Action: `audio_batch`

```bash
python run.py -a audio_batch -i '{
  "videos":[
    {"source":"sample1.mp4","name":"video1"},
    {"url":"https://example.com/2.mp4","name":"video2"}
  ],
  "output_dir":"output/audio",
  "format":"mp3"
}'
```

### 批量处理

Action: `batch`

```bash
python run.py -a batch -i '{
  "action":"thumbnail",
  "videos":[
    {"source":"sample1.mp4","time_seconds":5},
    {"url":"https://example.com/2.mp4","time_seconds":10}
  ]
}'
```

`action` 支持：`compress`、`thumbnail`、`audio`。

### JSON 流水线

Action: `pipeline`

`steps` 是唯一流程控制入口，没有写进 `steps` 的动作不会执行。
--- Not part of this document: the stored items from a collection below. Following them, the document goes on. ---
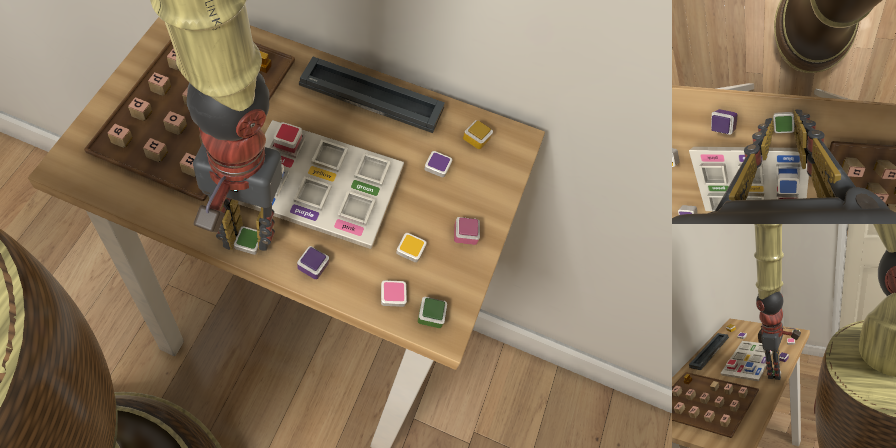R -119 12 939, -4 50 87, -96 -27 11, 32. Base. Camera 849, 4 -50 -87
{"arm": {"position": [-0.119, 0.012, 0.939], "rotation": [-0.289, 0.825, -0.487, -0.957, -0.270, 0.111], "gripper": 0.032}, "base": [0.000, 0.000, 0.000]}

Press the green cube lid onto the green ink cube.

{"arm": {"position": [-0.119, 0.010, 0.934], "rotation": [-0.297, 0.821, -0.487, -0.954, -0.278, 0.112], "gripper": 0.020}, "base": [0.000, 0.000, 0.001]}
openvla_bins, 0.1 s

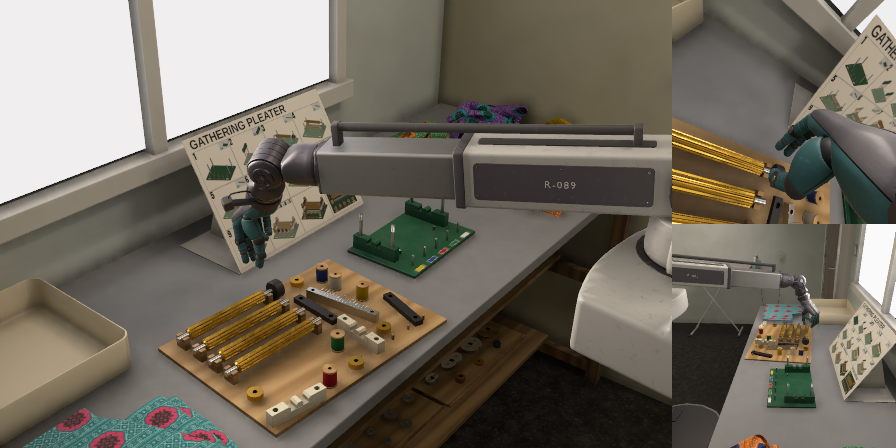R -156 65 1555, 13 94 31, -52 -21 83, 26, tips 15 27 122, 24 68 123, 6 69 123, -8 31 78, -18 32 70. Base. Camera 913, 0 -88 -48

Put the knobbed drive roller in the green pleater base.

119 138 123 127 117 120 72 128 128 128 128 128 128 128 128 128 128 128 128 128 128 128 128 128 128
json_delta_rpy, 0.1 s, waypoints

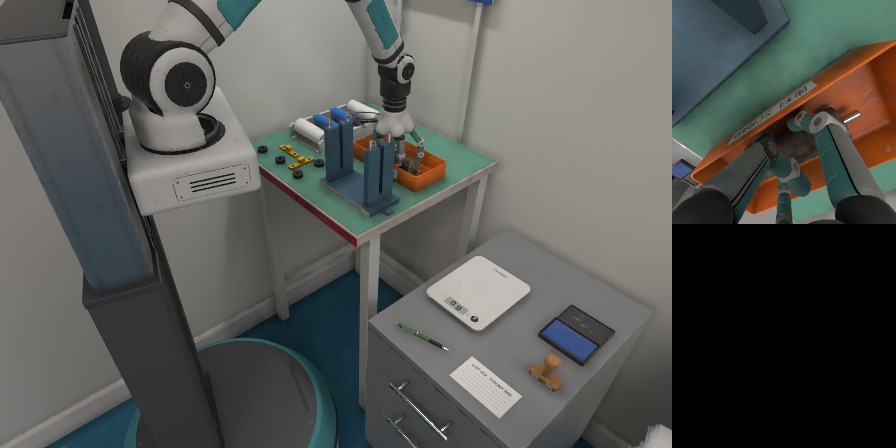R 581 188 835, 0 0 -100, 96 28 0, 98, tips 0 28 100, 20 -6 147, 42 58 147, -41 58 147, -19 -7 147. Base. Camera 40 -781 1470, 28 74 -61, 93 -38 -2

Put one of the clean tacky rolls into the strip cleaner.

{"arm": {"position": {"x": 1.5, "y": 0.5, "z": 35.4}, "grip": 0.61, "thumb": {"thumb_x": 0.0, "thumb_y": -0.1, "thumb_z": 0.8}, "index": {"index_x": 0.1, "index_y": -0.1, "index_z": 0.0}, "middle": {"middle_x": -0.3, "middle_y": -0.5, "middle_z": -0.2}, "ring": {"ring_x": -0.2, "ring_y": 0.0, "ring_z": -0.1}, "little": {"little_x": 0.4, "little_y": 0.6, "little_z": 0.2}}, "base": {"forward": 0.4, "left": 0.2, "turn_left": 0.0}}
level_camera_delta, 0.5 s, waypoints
支持的 step action：`info`、`thumbnail`、`audio`、`compress`、`audio_info`、`asr`、`ocr`、`subtitle`。

```bash
python run.py -a pipeline -i '{
  "source":"sample.mp4",
  "name":"sample",
  "output_dir":"output/pipeline/sample",
  "overwrite":true,
  "steps":[
    {"id":"metadata","action":"info","enabled":true},
    {
      "id":"cover",
      "action":"thumbnail",
      "enabled":true,
      "params":{"time_seconds":3,"resize_width":720}
    },
    {
      "id":"audio_mp3",
      "action":"audio",
      "enabled":false,
      "params":{"format":"mp3","bitrate":"128k"}
    }
  ]
}'
```

规则：

| 参数 | 类型 | 默认值 | 说明 |
|------|------|--------|------|
| `video_url` / `url` / `source` | string | 必填 | 远程 URL 或本地文件 |
| `name` | string | 输入文件名 | 流水线名称 |
| `output_dir` | string | `output/pipeline/<name>` | manifest 和默认产物目录 |
| `overwrite` | boolean | true | 是否覆盖已有产物 |
| `steps` | array | 必填 | 按 JSON 顺序执行的步骤 |

每个 step 需要 `id`、`action`、`enabled`。`enabled=false` 会记录为 `skipped`。每次执行都会生成 `manifest.json`。

### 获取信息

```bash
python run.py -a info -i '{"source":"sample.mp4"}'
python run.py -a audio_info -i '{"source":"sample.mp4"}'
```

## 注意

- 远程输入仅支持 `http` / `https`。
- 本地输入路径默认限制在当前工作目录内；通过 `media_roots` / `YM_MEDIA_ROOTS` 可授权额外媒体根目录。
- 输出路径限制在当前工作目录内。
- HTTP 服务默认只绑定本机地址。